My father, who was all of 28 at that time felt much too embarrassed and finally relented, ”OK then, only for a month, not more than that.”

And thus started my one-hour class of hand-writing training for the next one month.  A wooden Munshiji type desk on the sitting room floor, a ‘G’ nib, a holder, a square flat  ink- pot which had two ink tablets dissolved in some water and a four-line note book, all these  were purchased for me by my mother as per the directions of that teacher.

Then on, every single day, he was there exactly at 4 pm for an hour in those hot scorching summer afternoons of Orai (Distt. Jalaun) in Bundelkhand area of UP.  Writing continuous Os without lifting the holder, the variations in the height of the loops of the Ls, Hs & Ts, the flow and length of strokes of various letters, the various pressures ….. everything he taught me with so much patience, precision and perfection that the foundations of a good hand-writing were laid.
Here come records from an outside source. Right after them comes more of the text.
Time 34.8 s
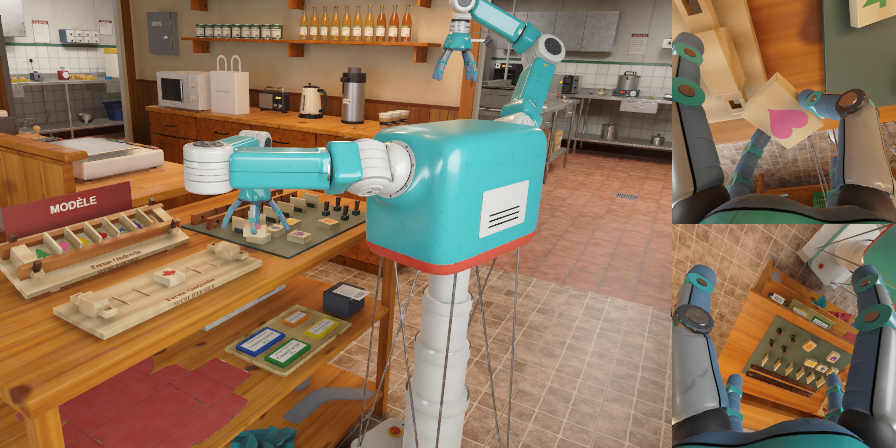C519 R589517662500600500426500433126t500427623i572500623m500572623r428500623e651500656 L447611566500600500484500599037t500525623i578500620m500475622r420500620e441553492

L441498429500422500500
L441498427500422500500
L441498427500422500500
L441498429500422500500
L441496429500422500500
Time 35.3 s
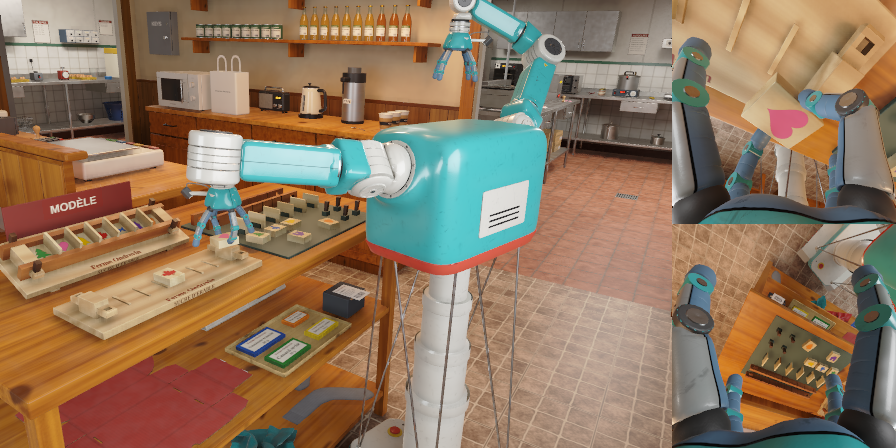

One month passed and on the last day, my mother insisted that he leave after taking Guru Dakshina (fees) of a Khadi Kurta at my hands. He hesitated, but the mother insisted that in the true Guru-Shishya system, no education is complete unless the Guru (Teacher) is given the due Dakshina (fees) by the Shishya (pupil). He humbly accepted the Dakshina and left and I was only too happy to run out of the house to play with my friends.

Today, I do not remember this gentleman’s name and don’t even remember his face clearly. But he has a clear-cut impression in my childhood memories. What he has given me by way of a handwriting is still a part of my personality. Each time I get a compliment even today, almost after six decades, I bow to him and thank him.

On this Teacher's Day, I pay my humble tribute to this first Teacher of mine whom I remember with unfathomable respect and gratitude.